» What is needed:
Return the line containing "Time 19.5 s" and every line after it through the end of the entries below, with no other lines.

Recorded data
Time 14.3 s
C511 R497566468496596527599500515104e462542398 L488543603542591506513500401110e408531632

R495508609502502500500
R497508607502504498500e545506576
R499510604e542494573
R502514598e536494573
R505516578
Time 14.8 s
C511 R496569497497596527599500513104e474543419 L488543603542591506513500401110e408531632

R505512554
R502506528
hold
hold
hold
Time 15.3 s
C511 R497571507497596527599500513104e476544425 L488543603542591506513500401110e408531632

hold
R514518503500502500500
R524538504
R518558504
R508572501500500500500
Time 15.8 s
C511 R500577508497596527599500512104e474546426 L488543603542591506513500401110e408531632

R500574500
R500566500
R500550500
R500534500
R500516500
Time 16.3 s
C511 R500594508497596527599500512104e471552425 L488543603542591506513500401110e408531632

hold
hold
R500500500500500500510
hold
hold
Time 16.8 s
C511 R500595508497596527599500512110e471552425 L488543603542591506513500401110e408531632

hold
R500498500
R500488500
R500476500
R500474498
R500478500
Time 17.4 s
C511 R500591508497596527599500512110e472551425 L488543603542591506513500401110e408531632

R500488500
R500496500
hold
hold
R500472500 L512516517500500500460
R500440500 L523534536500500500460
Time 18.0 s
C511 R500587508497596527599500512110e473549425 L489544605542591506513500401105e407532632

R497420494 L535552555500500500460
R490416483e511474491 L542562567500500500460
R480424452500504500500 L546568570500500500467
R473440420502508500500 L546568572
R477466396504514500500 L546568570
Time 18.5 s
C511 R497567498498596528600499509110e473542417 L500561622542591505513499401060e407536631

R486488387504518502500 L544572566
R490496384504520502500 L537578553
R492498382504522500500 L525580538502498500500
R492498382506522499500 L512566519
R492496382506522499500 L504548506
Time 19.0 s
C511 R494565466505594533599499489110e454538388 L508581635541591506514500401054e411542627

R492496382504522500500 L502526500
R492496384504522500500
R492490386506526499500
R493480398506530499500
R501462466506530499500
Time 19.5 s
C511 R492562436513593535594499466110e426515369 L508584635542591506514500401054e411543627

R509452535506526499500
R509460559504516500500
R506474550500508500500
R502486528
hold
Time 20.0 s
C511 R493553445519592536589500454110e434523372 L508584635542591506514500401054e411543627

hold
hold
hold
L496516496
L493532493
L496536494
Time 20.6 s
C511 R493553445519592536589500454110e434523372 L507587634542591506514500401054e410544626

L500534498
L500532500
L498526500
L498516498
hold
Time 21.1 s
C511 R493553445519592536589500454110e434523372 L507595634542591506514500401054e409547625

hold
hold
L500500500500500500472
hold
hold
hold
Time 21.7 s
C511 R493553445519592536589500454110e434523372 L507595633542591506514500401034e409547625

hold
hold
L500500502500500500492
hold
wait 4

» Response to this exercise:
Time 19.5 s
C511 R492562436513593535594499466110e426515369 L508584635542591506514500401054e411543627

R509452535506526499500
R509460559504516500500
R506474550500508500500
R502486528
hold
Time 20.0 s
C511 R493553445519592536589500454110e434523372 L508584635542591506514500401054e411543627

hold
hold
hold
L496516496
L493532493
L496536494
Time 20.6 s
C511 R493553445519592536589500454110e434523372 L507587634542591506514500401054e410544626

L500534498
L500532500
L498526500
L498516498
hold
Time 21.1 s
C511 R493553445519592536589500454110e434523372 L507595634542591506514500401054e409547625

hold
hold
L500500500500500500472
hold
hold
hold
Time 21.7 s
C511 R493553445519592536589500454110e434523372 L507595633542591506514500401034e409547625

hold
hold
L500500502500500500492
hold
wait 4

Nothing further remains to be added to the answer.